Pero, para ser sinceros, el problema no está en lo que los demás
ven en nosotros, sino en lo que realmente hay en el corazón y
en nuestra mirada sobre nuestra vida. Lo importante es saber
qué es lo verdadero y aceptarlo con alegría, sin miedos, sin
angustias.
Cuando nos miramos bien, cuando nos queremos sin miedo, cuando nos
aceptamos sin querer ser distintos, somos mucho más felices y
plenos. Pero cuando no es así, cuando rechazamos nuestra verdad y
tratamos de ocultar lo que somos, nos asusta entonces mostrar
lo que sentimos, decir lo que pensamos, desvelar lo que está oculto en
el corazón.
Nos gusta agradar y nos da miedo el rechazo. Por eso a veces usamos
caretas, fingimos sentimientos y mostramos lo que no sentimos de
verdad. El deseo de querer agradar es muy fuerte en el corazón.
Y como el rostro se empeña en reflejar lo que hay en el alma,
disimulamos, fingimos, optamos por hacer prevalecer las apariencias
antes que reflejar la verdad. Nos esforzamos por parecer más delgados,
más guapos, más listos, más capaces, más deportistas, mejor vestidos.

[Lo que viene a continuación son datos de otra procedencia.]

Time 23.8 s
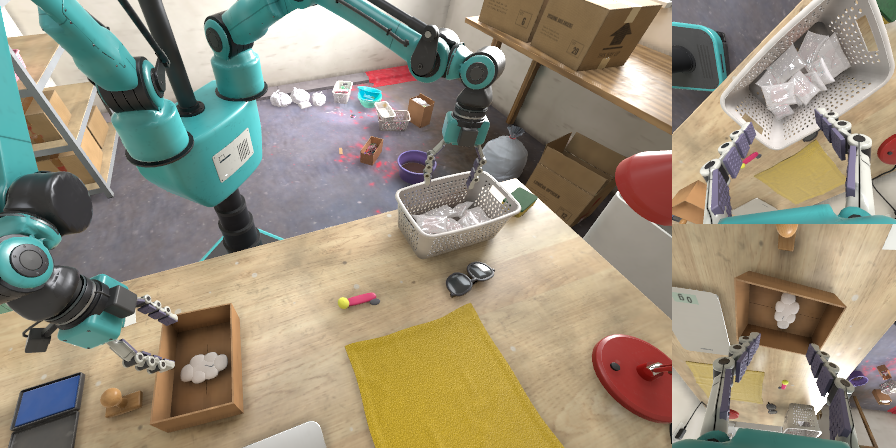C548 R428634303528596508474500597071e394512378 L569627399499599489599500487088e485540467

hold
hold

Siempre más. El móvil de último diseño, la ropa más valorada; es el
mundo del escaparate.
Compramos por los ojos. Nos dejamos encandilar por una belleza tantas
veces superficial. Y todos caemos en esa tentación de parecer lo
que no somos. Por eso nos cuesta ser honestos y mostrar nuestra
realidad. Sin tanto glamour, sin tanta belleza.
La apariencia nos atrae, la estética, esa belleza superficial que no habla
necesariamente de la belleza interior. Las cosas que brillan, las personas
que deslumbran con sus palabras, con su físico. Damos mucho valor al
cuerpo, a lo que nos entra por los ojos.
Y olvidamos que el tesoro está escondido en lo más hondo, bajo
los ropajes que lo disimulan todo, oculto en el corazón. Nos quedamos en
la superficie, prendados, enamorados de lo que los ojos acarician y las
manos retienen.
Nos convencemos de que no es lo importante y creemos que en realidad
no nos movemos por ese criterio superficial. Pero luego la vida nos enseña
que no es así, lo hacemos.
Muchas veces juzgamos por las apariencias, analizamos al que
vemos por primera vez por su forma de vestir. Tratamos a las personas de
forma diferente por su aspecto, por su forma de hablar, por su
procedencia. Nos entusiasman las cosas llenas de luz y nos provocan
desprecio las opacas.
Hay un temor en el corazón a la opinión que los demás puedan tener de
nosotros. Su juicio nos asusta. Nos aplicamos el dicho: «Cree el ladrón
que todos son de su condición». Y a veces somos tan duros en los juicios
que nos da miedo que los demás puedan ser también inmisericordes con
nosotros.
Decía san Agustín: «Hay hombres que juzgan temerariamente, que son
detractores, chismosos, murmuradores, que se empeñan en sospechar lo
que no ven, que se empeñan en pregonar incluso lo que ni sospechan».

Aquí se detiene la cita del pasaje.